How many servings does Venison Rotis provide?
4 servings
What are the main ingredients in Venison Rotis?
Cocktail Rotis, Fresh Coriander, Lime Juice, NOMU Mexican Spice Blend, Pickled Jalapeño, Radish, Salad Leaves, Sour Cream, Tomato, Venison Rump
What is the nutritional information of Venison Rotis?
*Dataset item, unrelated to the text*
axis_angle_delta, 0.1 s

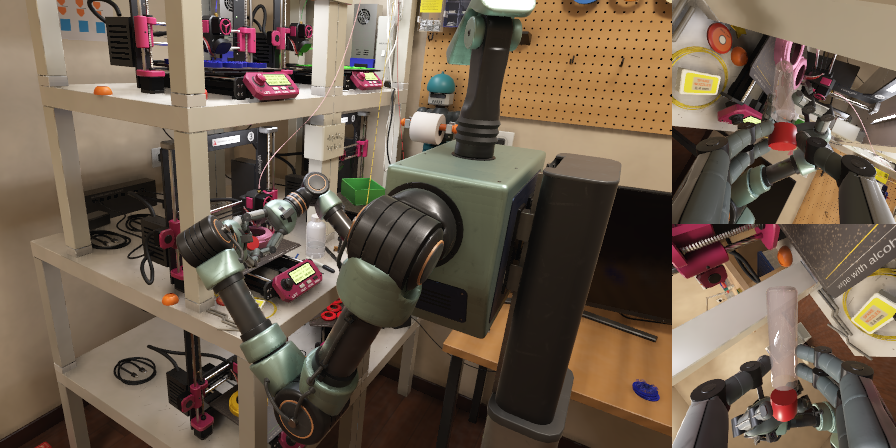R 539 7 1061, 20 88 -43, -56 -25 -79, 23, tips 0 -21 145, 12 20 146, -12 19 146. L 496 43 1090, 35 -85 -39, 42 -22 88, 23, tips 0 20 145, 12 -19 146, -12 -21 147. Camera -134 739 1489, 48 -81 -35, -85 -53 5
Calories: 595, Carbs: 50 grams, Fat: grams, Protein: 56.4 grams, Sugar: 15.8 grams, Salt: 1858 grams
How do I prepare Venison Rotis?
HUNGRY YET?: Return the pan, wiped down, to a medium heat. When hot, dry toast the rotis for 30-60 seconds per side until heated and lightly crisped. LET’S DO THE SALSA: In a bowl, combine the sliced radish, the chopped jalapeños (to taste), the diced tomato, ½ the picked coriander, the lime juice, a drizzle of oil, a sweetener of choice (to taste), and seasoning. Set aside. Loosen the sour cream with a splash of water. BUEN PROVECHO!: Smear ½ the loosened sour cream on the toasted rotis. Top with the shredded leaves, the venison slices, and the tomato & radish salsa. Drizzle over the remaining loosened sour cream and garnish with the remaining picked coriander. Enjoy, Chef! BROWNED & BUTTERED VENISON: Place a pan over high heat with a drizzle of oil. Pat the steaks dry with paper towel and season. When the pan is hot, cook the steaks for 6-8 minutes until browned all over and cooked to your preference, shifting as it colours. In the final 1-2 minutes, baste with a knob of butter and the spice blend. Remove from the pan and set aside to rest for 3-5 minutes before thinly slicing. Lightly season the slices.
What should be prepared from my kitchen to make Venison Rotis?
Cocktail Rotis, Fresh Coriander, Lime Juice, NOMU Mexican Spice Blend, Pickled Jalapeño, Radish, Salad Leaves, Sour Cream, Tomato, Venison Rump
How many calories does Venison Rotis have?
595 calories
How much fat content does Venison Rotis have?